GBP/USD Conversion on Target for May Highs
The savage sell-off witnessed on the pound to dollar exchange rate pairing following the release of inflation data on Tuesday proved to be short-lived and an attempt to test May highs has since taken place.
"Resistance is now likely at 1.586 or so, at which point sterling will have retraced 50% of the previous decline." - Charles Stanley.
In the wake of news that the UK had slipped into deflation, for the first time since 1960, sterling quickly slunk to support at the 1.55 level against the dollar. This level was significant as we thought there would be enough buying interest at this discounted price to arrest declines.
We also mentioned that we thought any weakness in the British pound exchange rate complex owing to the deflation news would ultimately be short-lived as the Bank of England have warned inflation will start increasing again towards the year end.
Had sterling broken the strong 1.55 support the gates would have been left be wide open for 1.54 and then 1.52 to be taken out. This did not occur, but should a new GBP sell-off occur this prediction remains valid. Instead, support has held and there are signs that sterling-dollar could be about to attack recent highs once more.

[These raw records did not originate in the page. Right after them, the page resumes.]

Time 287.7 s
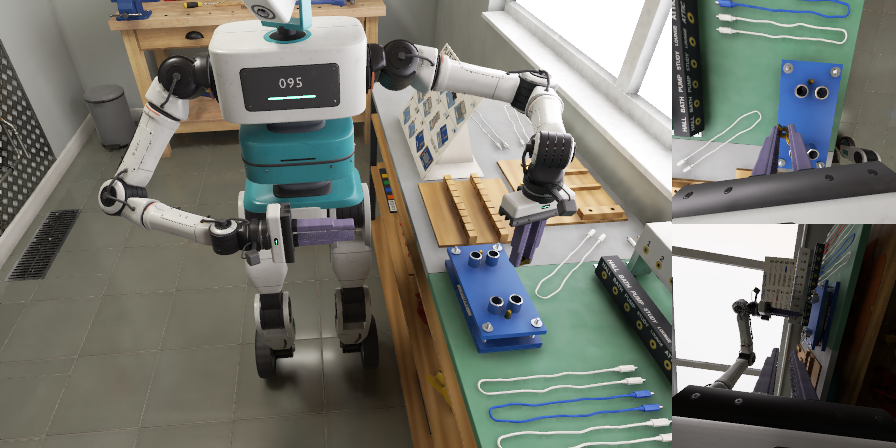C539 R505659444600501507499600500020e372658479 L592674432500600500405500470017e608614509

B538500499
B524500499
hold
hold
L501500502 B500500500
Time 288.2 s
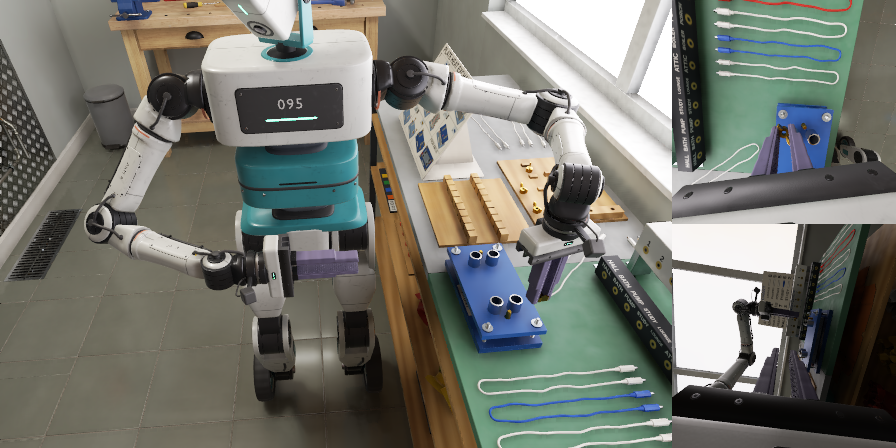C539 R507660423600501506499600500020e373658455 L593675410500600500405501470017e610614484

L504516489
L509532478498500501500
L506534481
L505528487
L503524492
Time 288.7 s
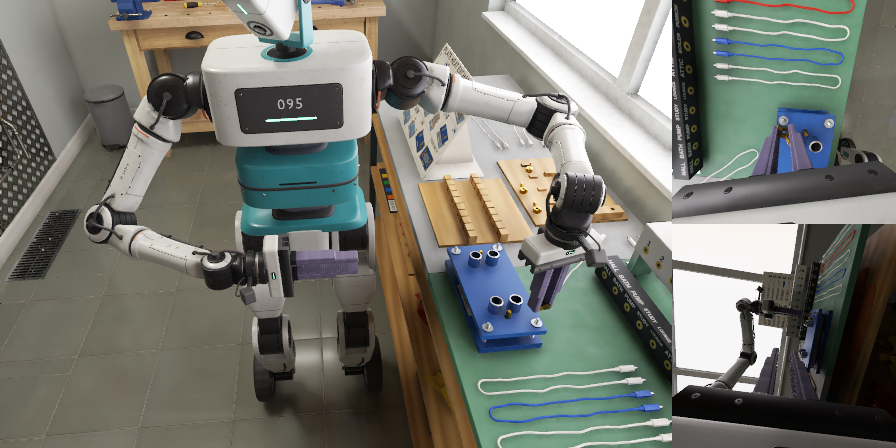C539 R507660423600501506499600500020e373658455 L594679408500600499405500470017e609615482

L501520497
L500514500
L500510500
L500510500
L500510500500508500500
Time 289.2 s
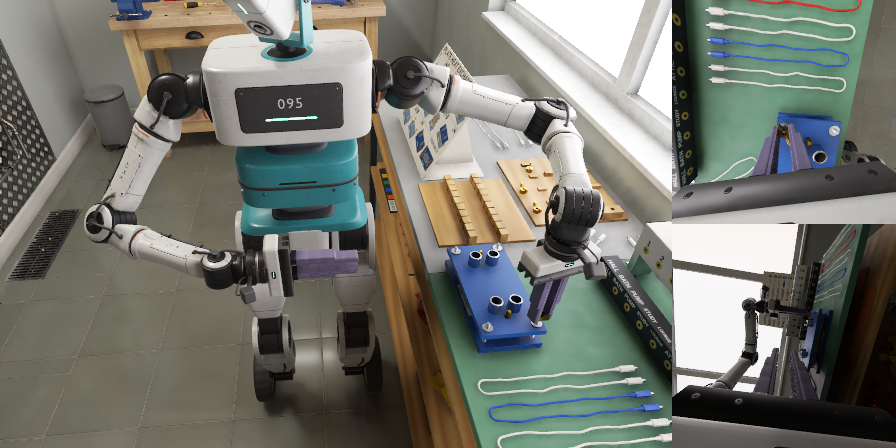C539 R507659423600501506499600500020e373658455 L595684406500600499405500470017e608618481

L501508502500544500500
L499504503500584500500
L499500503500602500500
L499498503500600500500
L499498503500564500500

While the pound sterling remains favoured at the present time the US dollar continues to struggle with markets unconvinced that the US economy is growing at the speed needed to support a rising dollar exchange rate complex. “It still remains to be seen whether this is just a move lower in a range or if we are resuming a downward trend. For the time being we remain cautious and maintain a neutral stance with minimum positioning,” say Goldman Sachs in a strategy note on the GBP-USD to clients.
Keep in mind that all quotes in this article reference the inter-bank spot rate. Your bank transfer will affix a spread at discretion. Independent providers are however able to get you closer to the spot market rate, in some cases this can deliver up to 5% more currency. Find out more.

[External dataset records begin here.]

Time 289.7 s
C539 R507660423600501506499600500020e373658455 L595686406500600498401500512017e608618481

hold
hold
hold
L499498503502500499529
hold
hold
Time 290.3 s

How High can the GBP-USD Climb?
Also urging caution at the present time is analyst Bill McNamara at Charles Stanley who points out that the sterling to dollar exchange rate is now potentially overbought:
“Last week I noted that sterling looked like it had further to run relative to the dollar and that if the January peak at 1.55 was successfully negotiated we would probably see a continuation of the rally up to 1.575. Last week’s closing high was 1.5774 and although the pound continues to display strong upside momentum it is worth highlighting the fact that this strength has also left it looking relatively overbought.
“Consequently, resistance is now likely at 1.586 or so, at which point sterling will have retraced 50% of the previous decline.”

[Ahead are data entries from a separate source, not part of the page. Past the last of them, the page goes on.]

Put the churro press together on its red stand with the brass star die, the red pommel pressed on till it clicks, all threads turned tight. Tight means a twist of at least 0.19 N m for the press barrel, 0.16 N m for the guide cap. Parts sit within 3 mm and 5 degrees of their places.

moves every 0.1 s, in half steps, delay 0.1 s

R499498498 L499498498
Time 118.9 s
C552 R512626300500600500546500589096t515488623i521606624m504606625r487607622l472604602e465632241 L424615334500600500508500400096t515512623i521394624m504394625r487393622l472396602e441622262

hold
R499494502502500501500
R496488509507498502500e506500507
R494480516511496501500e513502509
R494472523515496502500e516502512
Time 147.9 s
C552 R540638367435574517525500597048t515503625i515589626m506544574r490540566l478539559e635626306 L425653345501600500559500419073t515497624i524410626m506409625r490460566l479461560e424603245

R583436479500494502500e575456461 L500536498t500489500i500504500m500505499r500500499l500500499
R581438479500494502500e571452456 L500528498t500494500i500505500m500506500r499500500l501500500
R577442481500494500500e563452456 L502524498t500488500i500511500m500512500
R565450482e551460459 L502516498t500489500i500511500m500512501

Longer-Term - be Wary of the US Dollar Return to Strength
The dollar basket (a combination of all the major US dollar based currency pairs) has fallen by around 6% over the course of the past 4-5 weeks. Despite the recent weakness there remains an almost unanimous view amongst those institutions we follow that US dollar strength will make a return.
“The Fed is in no rush to hike rates due to weak U.S. data. USD short-term consolidation may continue. However, in the medium and long term, the USD uptrend may resume as current USD cumulative increases are still lower than the historical average,” warn Citibank in Hong Kong in a currency research note released on the 18th of May.
It would appear then that the USD return-to-form story remains a question of timing - i.e. at what stage do we call an end to the pound v dollar exchange rate’s climb or will the pound itself become the ‘new US dollar’ in which case it could keep on climbing?
Michael Stanes, Investment Director at Heartwood Investment Management, says he believes the worst of the run of poor US economic data releases has passed us, and he believes that the Federal Reserve will be the first central bank in the G4 to raise rates, which should favour a stronger US dollar trend over the longer term.
However, sterling is looking good too and has enjoyed a post-election bounce with currency markets deciding to overlook the Bank of England’s revision lower of growth forecasts this year. UK rate expectations have been pushed back to the second quarter of next year though which could weigh on the outlook.
In the near-term we continue favour the GBP as it has the benefit of momentum in its sails, while we remain uncertain as to just how much the UK unit will be hurt by a return to strength by the dollar.
“For the GBP, since the Conservative Party won a majority, clearing uncertainty and upbeat U.K. job data came in, the GBP may rise to 1.63 for the coming 0-3 months. However, the GBP may test lower to 1.47 for the coming 6-12 months as the U.S. may hike rates earlier than the U.K,” say Citigroup confirming they see weakness ahead in the longer-term timeframes.